I predict you thought of (rot13) Ryrcunag.

Not exactly the same trick, and not guaranteed to work, but this one impressed me at a young age.


It works because there are remarkably few country names starting with D that don't start with DE. And everyone picks the same E.

Now try asking for an animal whose name starts with U.


woah, I thought of seven too, before reading the article or the comments.


There is a simple way to generate random numbers in your head: https://groups.google.com/forum/#!msg/sci.math/6BIYd0cafQo/U...


For ease of reference, here is the text at that link verbatim:

Choose a 2-digit number, say 23, your "seed".

Form a new 2-digit number: the 10's digit plus 6 times the units digit.

The example sequence is 23 --> 20 --> 02 --> 12 --> 13 --> 19 --> 55 --> 35 --> ...

and its period is the order of the multiplier, 6, in the group of residues relatively prime to the modulus, 10. (59 in this case).

The "random digits" are the units digits of the 2-digit numbers, ie, 3,0,2,2,3,9,5,... the sequence mod 10. The arithmetic is simple enough to carry out in your head.

This is an example of my "multiply-with-carry" random number generator, and it seems to provide quite satisfactory sequences mod 2^32 or 2^64 , particularly well suited to the way that modern CPU's do integer arithmetic.

You may choose various multipliers and moduli for examples of random selection of the types you ask about.

A description of the multiply-with-carry method is in the postscript file mwc1.ps, included in

The Marsaglia Random Number CDROM with

The DIEHARD Battery of Tests of Randomness,

available at

http://stat.fsu.edu/pub/diehard/

George Marsaglia


I usually just look at my watch and use the last digit of the seconds value. 0=10

reasonably random


Very easy to predict.


how so? if you ask me for a number from 1-10 and I use my watch, how do you have any predictive information?

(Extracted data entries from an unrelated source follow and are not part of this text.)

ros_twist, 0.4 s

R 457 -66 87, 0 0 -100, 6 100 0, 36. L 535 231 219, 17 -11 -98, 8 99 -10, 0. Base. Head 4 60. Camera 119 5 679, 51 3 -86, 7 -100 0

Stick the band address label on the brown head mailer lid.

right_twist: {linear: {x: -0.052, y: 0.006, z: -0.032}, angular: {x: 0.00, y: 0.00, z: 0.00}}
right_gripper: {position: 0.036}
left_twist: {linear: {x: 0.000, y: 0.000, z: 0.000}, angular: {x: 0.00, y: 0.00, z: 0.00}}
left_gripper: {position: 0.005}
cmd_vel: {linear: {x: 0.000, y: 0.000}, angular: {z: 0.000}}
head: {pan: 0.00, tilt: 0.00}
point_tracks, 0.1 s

Even if you looked at your watch there is no reason it should have the same seconds value as mine.

Obviously this is not really something you could automate and if you were to use a clock on an ongoing basis you might be able to predict likely numbers, but that was not in the original scenario.

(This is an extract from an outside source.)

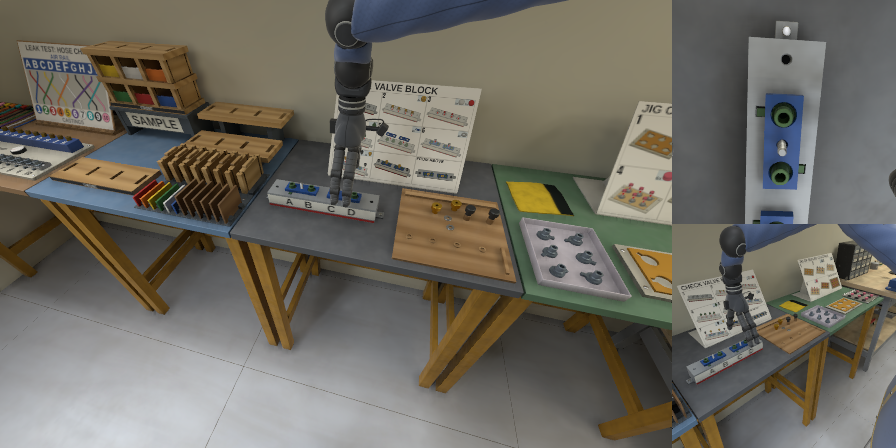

Ah but there is a reason for my watch to have the same seconds value as yours, and that is if our watches are kept synchronized to an accurate time source, for ex. via NTP. By assuming otherwise you're sidestepping the problem by claiming you already have a reliable RNG.

Heck, even granted you have an unsynchronized watch, your "random" numbers are easy to predict, I'll ask you for a random number once per second and after a few answers I don't need to ask any more to know your answer.

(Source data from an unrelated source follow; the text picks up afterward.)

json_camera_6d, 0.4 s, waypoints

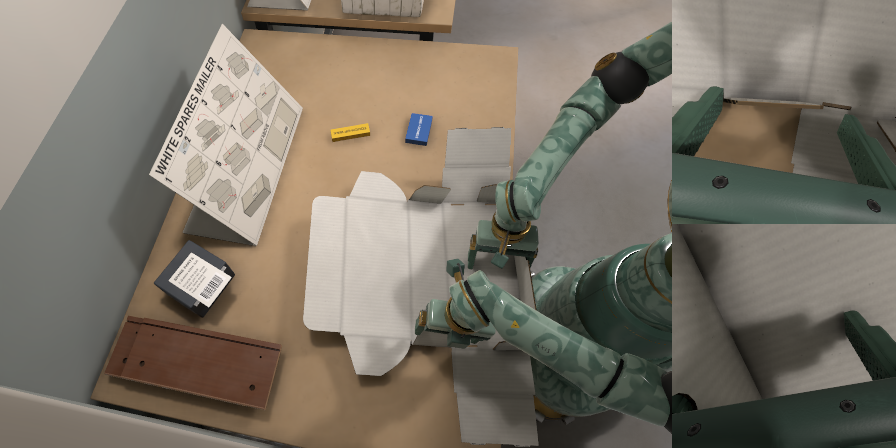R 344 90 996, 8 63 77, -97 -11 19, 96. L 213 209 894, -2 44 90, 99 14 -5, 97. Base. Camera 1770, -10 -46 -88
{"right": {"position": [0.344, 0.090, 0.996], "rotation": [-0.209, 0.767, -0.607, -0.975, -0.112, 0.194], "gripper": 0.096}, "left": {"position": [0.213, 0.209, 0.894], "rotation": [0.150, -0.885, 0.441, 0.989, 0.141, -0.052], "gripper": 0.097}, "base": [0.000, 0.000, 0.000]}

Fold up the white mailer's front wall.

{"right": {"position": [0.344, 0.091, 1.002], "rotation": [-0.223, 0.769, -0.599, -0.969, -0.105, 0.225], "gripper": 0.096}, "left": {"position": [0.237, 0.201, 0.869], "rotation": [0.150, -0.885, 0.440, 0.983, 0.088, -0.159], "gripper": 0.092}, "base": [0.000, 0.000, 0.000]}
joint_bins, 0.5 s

This is an example of a precise analysis that is unhelpful because it is irrelevant in the contexts in which the algorithm would be used. It's like saying "all algorithms are constant time-complexity in practice because computers are finite". True but useless.


> I'll ask you for a random number once per second and after a few answers I don't need to ask any more to know your answer.

You know that we aren't computers right? We don't need any fancy software to detect that kind of attack.


If I had to generate a random number I would do this:

As I ask each person I cycle a secret number through 0-9 in my head. (I increment mod 10 after I ask each person)

When I ask I get their answer, I secretly add my secret number modulo 10 (and consider 0 === 10) and record this in secret.

Then record a tally for each number, the one with the most wins.

This assumes the asked people will not know or guess my internal number. So I seed based on the first person's number (OK they know!) but everyone else wont.

Edit: someone came up with a simpler solution: https://news.ycombinator.com/item?id=20315835


How about not using 'pick a random number from 1-10' as the source of entropy? For example, have everyone (from a group of some size) select a natural language sentence of 5 words or more, sum the ASCII values of the upcased alphabetical characters of everyone's sentences, and take the last digit (then add one).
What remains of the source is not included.